Diskusi Seputar Pengembangan Budidaya
24 Februari 2017, Ketua Umum AP5I Budhi Wibowo mengadakan diskusi secara pribadi dengan Dirjen Budidaya Totok Subyijakto terkait seputar pengembangan budidaya. Hal-hal yang dibahas dalam diskusi tersebut antara lain:
- Berkaitan dengan pelaksanaan Perpres No. 3 tahun 2017 AP5I meminta penjelasan kepada pak Dirjen okasi mana saja program KKP untuk peningkatan budidaya tambak sehingga nanti bisa disinkronkan dengan instansi lainnya (ESDM, PUPR , PEMDA dll). Adapun lokasi yang akan dikembangkan adalah sebagai berikut :
- Untuk anggaran tahun 2017:
- Mamuju utara, Lampung, pangandaran ke barat ( untuk vannamei )
- Kaltim & Kaltara untuk black tiger
- Untuk rencana anggaran tahun 2018:
- meneruskan tahun 2017
- sulawesi tengah, gorontalo, kendari dan NTB
AP5I akan mengawal terus agar Perpres No. 3 tahun 2017 bisa terlaksana dengan jalan melakukan koordinasi berkelanjutan dengan instansi yang terkait antara lain KKP, Kemenkomar, KSP, SEK KAB, ESDM, PUPR dll.
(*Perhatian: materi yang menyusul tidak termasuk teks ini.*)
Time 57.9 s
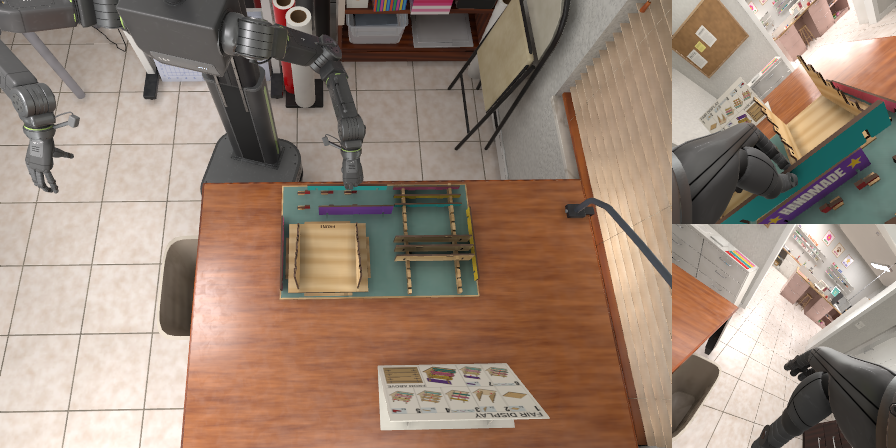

- Berkaitan dengan program pemanfaatan lahan Perhutani untuk budidaya tambak, Dirjen Budidaya menjelaskan program tersebut akan dimulai dengan percontohan di daerah muara gembong bekasi. AP5I mengusulkan agar program tersebut juga dilaksanakan di wilayah jawa bagian selatan untuk udang vannamei, usul tersebut mendapat tanggapan positif dari Dirjen Budidaya dan berjanji untuk segera mengkoordinasikan dengan perhutani .
- AP5I mendesak agar regristrasi tambak secara nasional dengan menggunakan kodepos pada 6 digit pertama agar segera dilaksanakan, sebagai antisipasi traceability USA SIMP.
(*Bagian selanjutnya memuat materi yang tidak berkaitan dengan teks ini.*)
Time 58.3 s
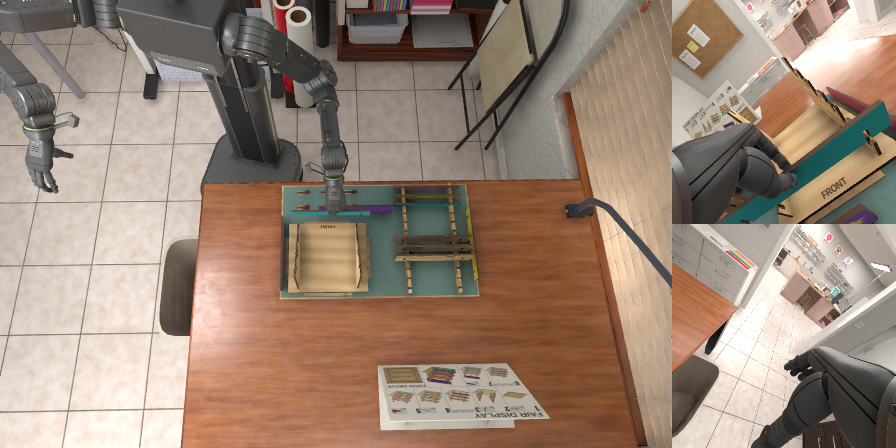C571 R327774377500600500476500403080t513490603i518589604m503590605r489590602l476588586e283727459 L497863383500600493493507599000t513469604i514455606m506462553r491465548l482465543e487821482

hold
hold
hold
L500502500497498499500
- Berkaitan dengan upaya untuk meningkatkan daya saing ekspor ikan hasil budidaya, Dirjen Budidaya setuju agar segera dilaksanakan FGD secara terbatas untuk membahas secara tuntas permasalahan yang ada dan bagaimana upaya mengatasinya. Yang akan dikaji kemungkinan adalah Patin dan Lele mengingat saat ini Pangasius Vietnam sedang mendapatkan sorotan tentang food safety sehingga bisa menjadi peluang bagi Indonesia.
- AP5I mengingatkan kepada Dirjen Budidaya agar memberikan perhatian yang serius bagaimana mengatasi perkembangan penyakit udang terutama White Feces.